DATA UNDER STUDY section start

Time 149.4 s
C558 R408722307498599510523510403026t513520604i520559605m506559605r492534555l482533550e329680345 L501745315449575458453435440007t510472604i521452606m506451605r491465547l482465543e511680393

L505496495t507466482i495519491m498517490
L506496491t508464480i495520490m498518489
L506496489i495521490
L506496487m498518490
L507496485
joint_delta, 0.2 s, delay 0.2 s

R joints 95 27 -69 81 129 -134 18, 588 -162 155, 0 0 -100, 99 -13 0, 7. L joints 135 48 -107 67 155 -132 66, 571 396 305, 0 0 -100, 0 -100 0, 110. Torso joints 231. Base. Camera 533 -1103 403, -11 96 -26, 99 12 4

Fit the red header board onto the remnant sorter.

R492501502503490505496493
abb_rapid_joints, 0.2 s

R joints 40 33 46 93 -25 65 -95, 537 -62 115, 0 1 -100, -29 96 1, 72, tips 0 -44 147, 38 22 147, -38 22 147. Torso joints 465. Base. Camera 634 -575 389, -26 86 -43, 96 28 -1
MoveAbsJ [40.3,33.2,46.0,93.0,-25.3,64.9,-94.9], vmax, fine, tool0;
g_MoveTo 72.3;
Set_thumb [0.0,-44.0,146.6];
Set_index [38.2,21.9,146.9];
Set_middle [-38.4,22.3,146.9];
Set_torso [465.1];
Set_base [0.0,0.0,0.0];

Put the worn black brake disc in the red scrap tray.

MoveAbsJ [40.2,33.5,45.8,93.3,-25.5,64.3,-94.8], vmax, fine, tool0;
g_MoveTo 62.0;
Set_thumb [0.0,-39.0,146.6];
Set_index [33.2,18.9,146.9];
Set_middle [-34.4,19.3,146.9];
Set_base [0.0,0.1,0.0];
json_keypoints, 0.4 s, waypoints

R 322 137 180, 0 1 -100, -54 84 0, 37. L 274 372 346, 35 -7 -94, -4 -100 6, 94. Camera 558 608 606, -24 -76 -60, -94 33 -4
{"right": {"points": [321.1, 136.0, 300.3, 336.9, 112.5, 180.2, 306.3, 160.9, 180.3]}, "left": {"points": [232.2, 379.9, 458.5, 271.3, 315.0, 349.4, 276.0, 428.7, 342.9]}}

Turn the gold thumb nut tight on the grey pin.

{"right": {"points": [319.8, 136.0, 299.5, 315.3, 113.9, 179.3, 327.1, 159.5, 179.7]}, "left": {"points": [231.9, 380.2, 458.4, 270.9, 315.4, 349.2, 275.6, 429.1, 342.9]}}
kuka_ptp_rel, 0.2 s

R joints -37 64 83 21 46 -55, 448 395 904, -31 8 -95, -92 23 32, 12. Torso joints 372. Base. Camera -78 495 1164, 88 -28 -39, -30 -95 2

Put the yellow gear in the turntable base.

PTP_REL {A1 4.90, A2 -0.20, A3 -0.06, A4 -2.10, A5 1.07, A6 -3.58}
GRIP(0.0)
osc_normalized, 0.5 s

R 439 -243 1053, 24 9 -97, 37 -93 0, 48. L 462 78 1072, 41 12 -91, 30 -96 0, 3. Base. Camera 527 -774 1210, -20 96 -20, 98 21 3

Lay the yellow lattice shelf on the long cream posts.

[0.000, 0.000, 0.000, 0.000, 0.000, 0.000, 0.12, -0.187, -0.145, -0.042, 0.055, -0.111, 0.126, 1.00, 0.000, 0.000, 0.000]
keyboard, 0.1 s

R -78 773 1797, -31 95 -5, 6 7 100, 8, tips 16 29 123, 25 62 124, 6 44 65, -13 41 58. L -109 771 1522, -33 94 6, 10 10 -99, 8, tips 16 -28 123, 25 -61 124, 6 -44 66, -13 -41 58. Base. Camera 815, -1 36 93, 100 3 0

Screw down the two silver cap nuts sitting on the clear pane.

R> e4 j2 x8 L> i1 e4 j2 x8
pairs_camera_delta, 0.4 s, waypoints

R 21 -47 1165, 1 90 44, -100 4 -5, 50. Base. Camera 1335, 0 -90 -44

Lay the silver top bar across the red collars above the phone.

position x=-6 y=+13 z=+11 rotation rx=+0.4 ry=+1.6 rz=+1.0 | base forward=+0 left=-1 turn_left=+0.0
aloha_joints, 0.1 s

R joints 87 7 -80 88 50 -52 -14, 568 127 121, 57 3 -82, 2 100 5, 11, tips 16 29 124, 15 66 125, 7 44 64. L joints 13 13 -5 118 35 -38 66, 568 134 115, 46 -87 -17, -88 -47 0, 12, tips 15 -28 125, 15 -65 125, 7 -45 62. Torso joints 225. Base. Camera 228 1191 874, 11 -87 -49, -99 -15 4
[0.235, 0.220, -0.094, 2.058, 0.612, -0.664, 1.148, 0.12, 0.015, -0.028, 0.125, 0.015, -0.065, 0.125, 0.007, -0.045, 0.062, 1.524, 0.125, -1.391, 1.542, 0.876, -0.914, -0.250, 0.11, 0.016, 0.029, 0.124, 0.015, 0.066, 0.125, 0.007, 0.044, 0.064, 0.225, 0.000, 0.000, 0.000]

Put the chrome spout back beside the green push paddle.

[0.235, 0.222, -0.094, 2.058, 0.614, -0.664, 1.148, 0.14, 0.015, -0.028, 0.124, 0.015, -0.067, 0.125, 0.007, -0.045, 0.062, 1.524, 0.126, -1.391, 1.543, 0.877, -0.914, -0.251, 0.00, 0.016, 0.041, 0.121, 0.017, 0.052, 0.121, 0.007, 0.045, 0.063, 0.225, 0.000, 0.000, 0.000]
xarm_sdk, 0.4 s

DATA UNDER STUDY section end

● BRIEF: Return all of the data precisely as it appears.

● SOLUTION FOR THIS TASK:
Time 149.4 s
C558 R408722307498599510523510403026t513520604i520559605m506559605r492534555l482533550e329680345 L501745315449575458453435440007t510472604i521452606m506451605r491465547l482465543e511680393

L505496495t507466482i495519491m498517490
L506496491t508464480i495520490m498518489
L506496489i495521490
L506496487m498518490
L507496485
joint_delta, 0.2 s, delay 0.2 s

R joints 95 27 -69 81 129 -134 18, 588 -162 155, 0 0 -100, 99 -13 0, 7. L joints 135 48 -107 67 155 -132 66, 571 396 305, 0 0 -100, 0 -100 0, 110. Torso joints 231. Base. Camera 533 -1103 403, -11 96 -26, 99 12 4

Fit the red header board onto the remnant sorter.

R492501502503490505496493
abb_rapid_joints, 0.2 s

R joints 40 33 46 93 -25 65 -95, 537 -62 115, 0 1 -100, -29 96 1, 72, tips 0 -44 147, 38 22 147, -38 22 147. Torso joints 465. Base. Camera 634 -575 389, -26 86 -43, 96 28 -1
MoveAbsJ [40.3,33.2,46.0,93.0,-25.3,64.9,-94.9], vmax, fine, tool0;
g_MoveTo 72.3;
Set_thumb [0.0,-44.0,146.6];
Set_index [38.2,21.9,146.9];
Set_middle [-38.4,22.3,146.9];
Set_torso [465.1];
Set_base [0.0,0.0,0.0];

Put the worn black brake disc in the red scrap tray.

MoveAbsJ [40.2,33.5,45.8,93.3,-25.5,64.3,-94.8], vmax, fine, tool0;
g_MoveTo 62.0;
Set_thumb [0.0,-39.0,146.6];
Set_index [33.2,18.9,146.9];
Set_middle [-34.4,19.3,146.9];
Set_base [0.0,0.1,0.0];
json_keypoints, 0.4 s, waypoints

R 322 137 180, 0 1 -100, -54 84 0, 37. L 274 372 346, 35 -7 -94, -4 -100 6, 94. Camera 558 608 606, -24 -76 -60, -94 33 -4
{"right": {"points": [321.1, 136.0, 300.3, 336.9, 112.5, 180.2, 306.3, 160.9, 180.3]}, "left": {"points": [232.2, 379.9, 458.5, 271.3, 315.0, 349.4, 276.0, 428.7, 342.9]}}

Turn the gold thumb nut tight on the grey pin.

{"right": {"points": [319.8, 136.0, 299.5, 315.3, 113.9, 179.3, 327.1, 159.5, 179.7]}, "left": {"points": [231.9, 380.2, 458.4, 270.9, 315.4, 349.2, 275.6, 429.1, 342.9]}}
kuka_ptp_rel, 0.2 s

R joints -37 64 83 21 46 -55, 448 395 904, -31 8 -95, -92 23 32, 12. Torso joints 372. Base. Camera -78 495 1164, 88 -28 -39, -30 -95 2

Put the yellow gear in the turntable base.

PTP_REL {A1 4.90, A2 -0.20, A3 -0.06, A4 -2.10, A5 1.07, A6 -3.58}
GRIP(0.0)
osc_normalized, 0.5 s

R 439 -243 1053, 24 9 -97, 37 -93 0, 48. L 462 78 1072, 41 12 -91, 30 -96 0, 3. Base. Camera 527 -774 1210, -20 96 -20, 98 21 3

Lay the yellow lattice shelf on the long cream posts.

[0.000, 0.000, 0.000, 0.000, 0.000, 0.000, 0.12, -0.187, -0.145, -0.042, 0.055, -0.111, 0.126, 1.00, 0.000, 0.000, 0.000]
keyboard, 0.1 s

R -78 773 1797, -31 95 -5, 6 7 100, 8, tips 16 29 123, 25 62 124, 6 44 65, -13 41 58. L -109 771 1522, -33 94 6, 10 10 -99, 8, tips 16 -28 123, 25 -61 124, 6 -44 66, -13 -41 58. Base. Camera 815, -1 36 93, 100 3 0

Screw down the two silver cap nuts sitting on the clear pane.

R> e4 j2 x8 L> i1 e4 j2 x8
pairs_camera_delta, 0.4 s, waypoints

R 21 -47 1165, 1 90 44, -100 4 -5, 50. Base. Camera 1335, 0 -90 -44

Lay the silver top bar across the red collars above the phone.

position x=-6 y=+13 z=+11 rotation rx=+0.4 ry=+1.6 rz=+1.0 | base forward=+0 left=-1 turn_left=+0.0
aloha_joints, 0.1 s

R joints 87 7 -80 88 50 -52 -14, 568 127 121, 57 3 -82, 2 100 5, 11, tips 16 29 124, 15 66 125, 7 44 64. L joints 13 13 -5 118 35 -38 66, 568 134 115, 46 -87 -17, -88 -47 0, 12, tips 15 -28 125, 15 -65 125, 7 -45 62. Torso joints 225. Base. Camera 228 1191 874, 11 -87 -49, -99 -15 4
[0.235, 0.220, -0.094, 2.058, 0.612, -0.664, 1.148, 0.12, 0.015, -0.028, 0.125, 0.015, -0.065, 0.125, 0.007, -0.045, 0.062, 1.524, 0.125, -1.391, 1.542, 0.876, -0.914, -0.250, 0.11, 0.016, 0.029, 0.124, 0.015, 0.066, 0.125, 0.007, 0.044, 0.064, 0.225, 0.000, 0.000, 0.000]

Put the chrome spout back beside the green push paddle.

[0.235, 0.222, -0.094, 2.058, 0.614, -0.664, 1.148, 0.14, 0.015, -0.028, 0.124, 0.015, -0.067, 0.125, 0.007, -0.045, 0.062, 1.524, 0.126, -1.391, 1.543, 0.877, -0.914, -0.251, 0.00, 0.016, 0.041, 0.121, 0.017, 0.052, 0.121, 0.007, 0.045, 0.063, 0.225, 0.000, 0.000, 0.000]
xarm_sdk, 0.4 s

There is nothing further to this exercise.